The employee may contribute (withhold from the salary) up to $19,500 under age 50 and up to $26,000 over age 49 for 2020. The DOL says the 401(k) needs to be deposited as soon as possible after the paycheck it was deducted from (2-weeks might be considered a reasonable delay). The IRS says the 401(k) needs to be deposited no later than the extended due date of the applicable tax return.
The above maximums are per individual, not per 401(k) account.
The employee contribution amount is based on (and limited to) the amount reported in Box 1 of your W-2 from the S-corporation plus any pre-tax employee contributions not in Box 1.
An employer contribution is up to 25% of an amount equal to Box 1 of your W-2 from the S-corporation plus any pre-tax elective deferrals not in Box 1, provided that the total sum of all the above contributions do not exceed the overall limit: $57,000 or if coupled with a SE401(k) then up to $63,500 over age 49.
Maximize contributions
- Determine the maximum 401(k) salary deferral as W-2 box 1 + the pre-tax 401(k) contribution which often is the amount shown in W-2, box 5, subject to the maximum amounts of $19,500 or $26,000.
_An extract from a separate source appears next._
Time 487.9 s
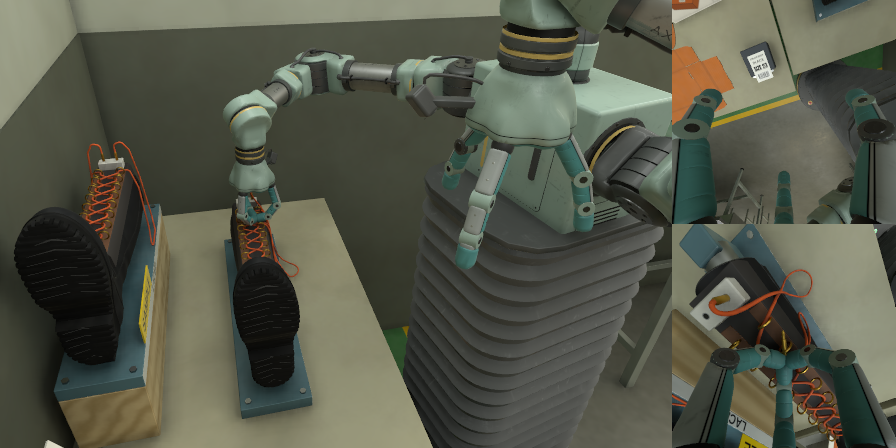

- Keep in mind, for example, if your salary is $15,000 and the above maximum therefore is $15,000, that there will not be enough net pay to withhold $15,000 due to Social Security and Medicare withholding. So the $15,000 less $1,147.50 only leaves you with $13,852.50 remaining to withhold for the 401(k).
- Certain 401(k) plans (and most one-participant plans) allow for discretionary employer contributions or non-elective employer contributions that could mitigate this Social Security and Medicare issue.
- Next determine the maximum profit sharing contribution, similar to the above, up to 25% times W-2 compensation, subject to the combined maximum amounts of $57,000 or $63,500.
- Next determine if you qualify for an IRA of up to $6,000 under age 50 and up to $7,000 over age 49. Subject to limits based on your AGI. If you do not qualify due to an AGI that is too high, then a backdoor Roth via a non-deductible IRA may be an interesting possibility.
Fidelity Investments has a decent self-employed plan contribution calculator to double check your own computations. And they have another interesting contribution calculator, here.
Payroll taxes
The contribution to the 401(k) and to the Profit Sharing Plan is tax deductible. Or you might choose to put the 401(k) portion into a non-deductible Roth 401(k).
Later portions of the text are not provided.